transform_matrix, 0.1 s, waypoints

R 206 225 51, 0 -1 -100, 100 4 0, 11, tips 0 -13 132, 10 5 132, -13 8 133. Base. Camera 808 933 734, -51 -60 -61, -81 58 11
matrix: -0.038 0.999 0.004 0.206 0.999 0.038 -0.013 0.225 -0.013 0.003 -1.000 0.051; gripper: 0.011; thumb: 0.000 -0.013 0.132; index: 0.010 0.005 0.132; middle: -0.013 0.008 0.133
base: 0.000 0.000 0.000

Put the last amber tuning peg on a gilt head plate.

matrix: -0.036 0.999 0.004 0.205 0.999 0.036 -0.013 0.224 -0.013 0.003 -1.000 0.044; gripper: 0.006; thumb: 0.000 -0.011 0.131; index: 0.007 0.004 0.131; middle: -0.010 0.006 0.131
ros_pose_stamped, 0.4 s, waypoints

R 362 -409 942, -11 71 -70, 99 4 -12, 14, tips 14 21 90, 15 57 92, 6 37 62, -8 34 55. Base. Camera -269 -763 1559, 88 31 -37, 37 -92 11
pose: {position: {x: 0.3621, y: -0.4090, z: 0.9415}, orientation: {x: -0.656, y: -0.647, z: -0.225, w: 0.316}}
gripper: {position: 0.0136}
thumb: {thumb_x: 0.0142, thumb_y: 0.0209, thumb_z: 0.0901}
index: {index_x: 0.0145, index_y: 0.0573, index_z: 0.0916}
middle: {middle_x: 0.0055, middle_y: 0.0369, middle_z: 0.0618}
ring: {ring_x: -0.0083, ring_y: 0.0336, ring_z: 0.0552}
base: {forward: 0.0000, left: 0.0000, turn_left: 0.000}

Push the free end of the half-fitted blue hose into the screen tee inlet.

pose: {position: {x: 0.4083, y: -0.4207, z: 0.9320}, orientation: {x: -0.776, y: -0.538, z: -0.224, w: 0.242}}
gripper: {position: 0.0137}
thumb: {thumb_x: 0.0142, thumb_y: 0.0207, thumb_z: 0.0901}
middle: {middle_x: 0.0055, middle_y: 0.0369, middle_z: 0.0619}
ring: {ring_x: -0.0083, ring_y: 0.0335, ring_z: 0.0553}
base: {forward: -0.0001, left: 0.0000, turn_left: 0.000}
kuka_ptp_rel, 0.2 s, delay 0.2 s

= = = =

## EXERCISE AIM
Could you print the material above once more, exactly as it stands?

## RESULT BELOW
transform_matrix, 0.1 s, waypoints

R 206 225 51, 0 -1 -100, 100 4 0, 11, tips 0 -13 132, 10 5 132, -13 8 133. Base. Camera 808 933 734, -51 -60 -61, -81 58 11
matrix: -0.038 0.999 0.004 0.206 0.999 0.038 -0.013 0.225 -0.013 0.003 -1.000 0.051; gripper: 0.011; thumb: 0.000 -0.013 0.132; index: 0.010 0.005 0.132; middle: -0.013 0.008 0.133
base: 0.000 0.000 0.000

Put the last amber tuning peg on a gilt head plate.

matrix: -0.036 0.999 0.004 0.205 0.999 0.036 -0.013 0.224 -0.013 0.003 -1.000 0.044; gripper: 0.006; thumb: 0.000 -0.011 0.131; index: 0.007 0.004 0.131; middle: -0.010 0.006 0.131
ros_pose_stamped, 0.4 s, waypoints

R 362 -409 942, -11 71 -70, 99 4 -12, 14, tips 14 21 90, 15 57 92, 6 37 62, -8 34 55. Base. Camera -269 -763 1559, 88 31 -37, 37 -92 11
pose: {position: {x: 0.3621, y: -0.4090, z: 0.9415}, orientation: {x: -0.656, y: -0.647, z: -0.225, w: 0.316}}
gripper: {position: 0.0136}
thumb: {thumb_x: 0.0142, thumb_y: 0.0209, thumb_z: 0.0901}
index: {index_x: 0.0145, index_y: 0.0573, index_z: 0.0916}
middle: {middle_x: 0.0055, middle_y: 0.0369, middle_z: 0.0618}
ring: {ring_x: -0.0083, ring_y: 0.0336, ring_z: 0.0552}
base: {forward: 0.0000, left: 0.0000, turn_left: 0.000}

Push the free end of the half-fitted blue hose into the screen tee inlet.

pose: {position: {x: 0.4083, y: -0.4207, z: 0.9320}, orientation: {x: -0.776, y: -0.538, z: -0.224, w: 0.242}}
gripper: {position: 0.0137}
thumb: {thumb_x: 0.0142, thumb_y: 0.0207, thumb_z: 0.0901}
middle: {middle_x: 0.0055, middle_y: 0.0369, middle_z: 0.0619}
ring: {ring_x: -0.0083, ring_y: 0.0335, ring_z: 0.0553}
base: {forward: -0.0001, left: 0.0000, turn_left: 0.000}
kuka_ptp_rel, 0.2 s, delay 0.2 s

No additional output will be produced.